Como inúmeras descobertas, a do fosfato de Patos de Minas aconteceu por acaso. Em junho último¹, um engenheiro da Companhia de Pesquisas de Recursos Minerais foi ao pequeno povoado da Rocinha², no extremo oeste do Município de Patos de Minas e a 64 km da cidade, a fim de acertar um acordo de terras com um fazendeiro, relativo a um projeto de pesquisa da CPRM³. Isso era uma rotina para Ademir Gonçalves Chaves, responsável por mais de 200 outros acordos. Mas o que ele viu ao chegar ao destino estava fora da rotina: uma espécie de oásis, uma área de um verde exuberante, no meio de uma paisagem semi-árida. Experimentado engenheiro de minas e metalurgia, Ademir comparou a formação dos dois terrenos e uma certeza fulminante o deixou trêmulo e pálido de emoção: ali estava a maior jazida de fosfato do país. O motorista pensou que ele estivesse se sentindo mal. Ademir procurou recompor-se e disfarçar, para guardar o grande segredo, (se o segredo é importante nos negócios em geral, na faixa de pesquisas de minerais é muito mais, pelas corridas que uma simples inconfidência pode provocar). Um bom exemplo disso foram aquelas desvairadas corridas do ouro do velho oeste americano, mostradas pelo cinema. Se alguns colegas de Ademir receberam com ceticismo seu entusiasmo, a análise das amostras levadas por ele acabou com as dúvidas: o minério era mesmo rocha fosfática, com um teor de 25% de ácido fosfórico. A notícia entusiasmou a CPRM, que instruíra seus técnicos para “encontrar o minério a qualquer custo”, a fim de permitir que o Brasil se tornasse auto-suficiente em fertilizantes fosfatados, súbito e violentamente encarecido no mercado internacional, justamente quando o País mais necessitava deles, por causa da expansão de suas fronteiras agrícolas principalmente a partir do lançamento do Polocentro4.
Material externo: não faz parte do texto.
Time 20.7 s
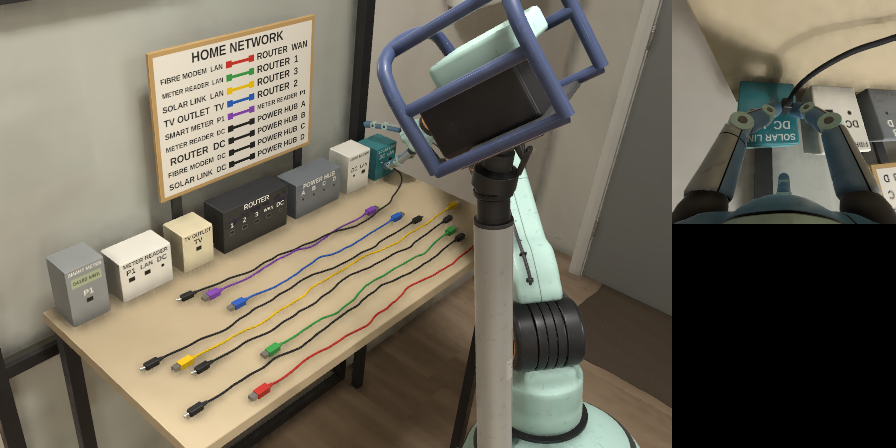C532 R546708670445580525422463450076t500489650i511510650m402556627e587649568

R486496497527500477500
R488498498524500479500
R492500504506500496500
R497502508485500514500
Houve então uma grande mobilização para a pesquisa do fosfato de Patos de Minas, com um rápido e inusitado remanejamento de técnicos e máquinas, de vários pontos do país, “no maior esforço já feito nos últimos anos em pesquisa de um recurso mineral, que só encontra paralelo no petróleo”. O front da guerra para a auto-suficiência em fosfatos estava na Rocinha, onde um exército de 150 homens lutava dia e noite para levantar a jazida em tempo recorde, atendendo a ordens do Ministro das Minas e Energia. Quinze sondas perfuram fundo as entranhas da terra. Retroescavadeiras cavam sem descanso. Um laboratório, com oito químicos, trabalha em tempo integral. As informações vão se somando e a importância da jazida se consolidando e ampliando.

Os técnicos da CPRM comportam-se com discrição exemplar. Mas a descoberta é importante demais para continuar oculta. Eu mesmo escrevi aqui, na “Folha Diocesana”, em fins de janeiro: “Os técnicos são gaúchos, catarinenses, baianos, cariocas. Mas em Patos de Minas todos eles trabalham mineiramente em silêncio. Entretanto era difícil ocultar por muito tempo a importância das descobertas feitas. E assim, de conversa em conversa – como na letra do samba – as informações acabaram vazando e saltando para as páginas dos jornais e revistas e noticiários das rádios e televisões”. Logo, o Brasil inteiro tomou conhecimento das fabulosas jazidas de fosfato de Patos de Minas, com cerca de 350 milhões de toneladas (só na parte levantada). Sem dúvida, elas abriram para o país a ansiada possibilidade de auto-suficiência em fosfato, cujo preço saltara de 16 dólares a tonelada em junho de 72, para 83 dólares, em outubro de 74. Ou seja, quase 520% em pouco mais de dois anos.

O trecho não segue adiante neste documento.